- Silva Location within the state of Missouri
- Coordinates: 37°10′34″N 90°27′49″W﻿ / ﻿37.17611°N 90.46361°W
- Country: United States
- State: Missouri
- County: Wayne
- Elevation: 404 ft (123 m)
- Time zone: UTC-6 (Central (CST))
- • Summer (DST): UTC-5 (CDT)
- ZIP code: 63964
- Area code: 573
- GNIS feature ID: 752158

= Silva, Missouri =

Silva is an unincorporated community in Wayne County, Missouri, United States.

==History==
A post office called Silva has been in operation since 1902. An early postmaster gave the community the name of one of her acquaintances.

Silva is home to Camp Lewallen, a Boy Scout Camp serving the Scouts of the Greater St. Louis Area Council. It has a replica statue of the Strengthen the Arm of Liberty.

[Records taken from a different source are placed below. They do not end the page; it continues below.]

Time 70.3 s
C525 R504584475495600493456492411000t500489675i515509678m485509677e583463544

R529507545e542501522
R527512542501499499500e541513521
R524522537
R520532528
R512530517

Silva was struck by three tornadoes. The first one struck the town on May 21, 1957, hitting four farms, damaging other structures, and unroofing a few houses. The second one struck on May 25, 2011. A camper, a mobile home, and several vehicles were destroyed, churches were damaged, and many roads were blocked by fallen trees. Two people were injured by one of those fallen trees. In the 2011 Super Outbreak, it was also struck by an F1 tornado, which damaged the side of a church and downed several trees.

==Geography==
Silva is located on U.S. Route 67 just south of Missouri Route 34, approximately thirteen miles east of Piedmont and three miles north of Greenville. The community is at the north end of Lake Wappapello and the St. Francis River flows past one mile to the west. The tributary of the St. Francis River, Hubble Creek, and its tributaries, Peters Branch, Frazier Creek and Bounds Creek, also flow through Silva. The community has access to Sam A. Baker State Park from the west.

==Education==
Silva is served by the Greenville R-II School District in nearby Greenville. The community is also home to New Hope Christian Academy.